Abstract
We applied 13C magnetic resonance spectroscopy (MRS), a nonradioactive, noninvasive brain imaging technique, to quantify the oxidation of [1-13C] acetate in a conventional clinical magnetic resonance imaging (MRI) scanner in five consecutive elderly subjects at various clinical stages of Alzheimer’s disease (AD) progression. [1-13C] acetate entered the brain and was metabolized to [5-13C] glutamate and glutamine, as well as [1-13C] glutamate and glutamine, and the final glial oxidation product, 13C bicarbonate, at a linear rate. Calculation of the initial slope was similar in a single subject, examined twice, 1 month apart (test-re-test 8%). Mean rate of cerebral bicarbonate production in this elderly group was 0.040 ± 0.01 (n = 5). Assuming that the rate of conversion of acetate to bicarbonate is a reflection of glial metabolic rate and that glial metabolic rate is a surrogate marker for ‘neuroinflammation’, our preliminary results suggest that [1-13C] MRS may provide biomarkers for diseases, believed to involve microglia and other cells of the astrocyte series.

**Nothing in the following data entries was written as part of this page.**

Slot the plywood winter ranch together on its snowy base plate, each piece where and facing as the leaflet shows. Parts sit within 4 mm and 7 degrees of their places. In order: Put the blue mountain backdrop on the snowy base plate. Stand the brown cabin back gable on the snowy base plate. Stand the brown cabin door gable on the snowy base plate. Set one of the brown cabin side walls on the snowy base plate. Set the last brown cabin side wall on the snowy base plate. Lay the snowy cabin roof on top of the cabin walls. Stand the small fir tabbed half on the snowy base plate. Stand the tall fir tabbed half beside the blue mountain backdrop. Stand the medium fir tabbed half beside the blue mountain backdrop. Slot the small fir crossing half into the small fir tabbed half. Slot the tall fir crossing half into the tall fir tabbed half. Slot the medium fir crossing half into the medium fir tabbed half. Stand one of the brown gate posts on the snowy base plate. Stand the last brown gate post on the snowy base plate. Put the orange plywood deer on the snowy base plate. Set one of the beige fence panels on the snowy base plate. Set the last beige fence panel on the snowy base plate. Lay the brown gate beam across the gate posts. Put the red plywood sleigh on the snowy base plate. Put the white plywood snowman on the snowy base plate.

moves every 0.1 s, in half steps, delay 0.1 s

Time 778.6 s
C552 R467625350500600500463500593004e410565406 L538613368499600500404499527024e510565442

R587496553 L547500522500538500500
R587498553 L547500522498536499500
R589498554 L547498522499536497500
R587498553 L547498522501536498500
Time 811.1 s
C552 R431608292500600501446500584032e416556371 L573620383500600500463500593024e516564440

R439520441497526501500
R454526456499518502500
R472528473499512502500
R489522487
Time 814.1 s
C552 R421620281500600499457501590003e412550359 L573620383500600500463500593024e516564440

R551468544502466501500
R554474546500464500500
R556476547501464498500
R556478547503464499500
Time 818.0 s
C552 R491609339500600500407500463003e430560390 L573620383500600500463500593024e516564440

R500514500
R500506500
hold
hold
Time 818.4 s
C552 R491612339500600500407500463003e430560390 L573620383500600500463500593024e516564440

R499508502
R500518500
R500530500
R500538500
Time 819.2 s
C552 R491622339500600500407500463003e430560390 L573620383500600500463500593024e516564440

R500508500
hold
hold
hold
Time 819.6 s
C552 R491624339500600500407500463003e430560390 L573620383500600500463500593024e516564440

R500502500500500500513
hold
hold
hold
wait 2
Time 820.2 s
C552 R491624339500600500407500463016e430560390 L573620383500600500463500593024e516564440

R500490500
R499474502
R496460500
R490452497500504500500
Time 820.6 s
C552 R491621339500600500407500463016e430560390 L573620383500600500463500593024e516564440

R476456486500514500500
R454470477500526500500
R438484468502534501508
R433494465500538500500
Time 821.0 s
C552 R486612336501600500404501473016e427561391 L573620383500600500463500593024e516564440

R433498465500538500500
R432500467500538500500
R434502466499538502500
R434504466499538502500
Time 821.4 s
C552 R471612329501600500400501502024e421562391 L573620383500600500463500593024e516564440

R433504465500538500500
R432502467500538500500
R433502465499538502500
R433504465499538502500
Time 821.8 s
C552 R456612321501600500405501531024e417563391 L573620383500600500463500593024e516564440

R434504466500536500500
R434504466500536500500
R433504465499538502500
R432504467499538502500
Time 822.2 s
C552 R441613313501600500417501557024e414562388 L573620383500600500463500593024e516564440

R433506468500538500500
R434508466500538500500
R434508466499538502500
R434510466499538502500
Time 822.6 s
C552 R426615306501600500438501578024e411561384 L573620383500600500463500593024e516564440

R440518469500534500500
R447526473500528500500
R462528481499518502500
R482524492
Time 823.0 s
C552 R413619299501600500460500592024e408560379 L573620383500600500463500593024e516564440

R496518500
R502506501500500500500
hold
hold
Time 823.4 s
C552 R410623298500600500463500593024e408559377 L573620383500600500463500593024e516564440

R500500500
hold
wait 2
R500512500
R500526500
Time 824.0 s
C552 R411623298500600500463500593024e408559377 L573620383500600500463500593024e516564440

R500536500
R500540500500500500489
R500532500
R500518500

Among these is AD, for which novel drugs which ameliorate the damaging effects of neuroinflammation before symptoms of dementia appear, are in advanced development. The value of 13C MRS as an early, noninvasive biomarker may lie in the conduct of cost-effective clinical trials.
Introduction
In Alzheimer’s disease (AD), incidence and prevalence increase with age. AD is the sixth leading cause of death in the US, and there are no effective therapies for the disease. Development of disease-modifying treatments for AD has been both expensive and unsuccessful to date. A shortcoming of current largely neuronal biomarkers, magnetic resonance imaging (MRI), amyloid imaging, and cerebrospinal fluid biomarkers, is the absence of an accepted biomarker for glial activation.Citation1,Citation2 Neuroinflammation, also termed glial activation, has long been implicated in the pathology of AD.Citation3 Recent research has shown that there are early pathological changes in the brains of persons with predementia memory decline, which can even be detected in asymptomatic individuals who may eventually develop AD.Citation4,Citation5 This phenomenon occurs early in the course of AD possibly before the more extensive neuron damage monitored by clinical tests. Most AD clinical trials depend on measures of rates of change in highly variable and insensitive clinical and cognitive measures. Therefore, there is an urgent need for appropriate biomarkers that can serve as outcome endpoints to detect progression of disease.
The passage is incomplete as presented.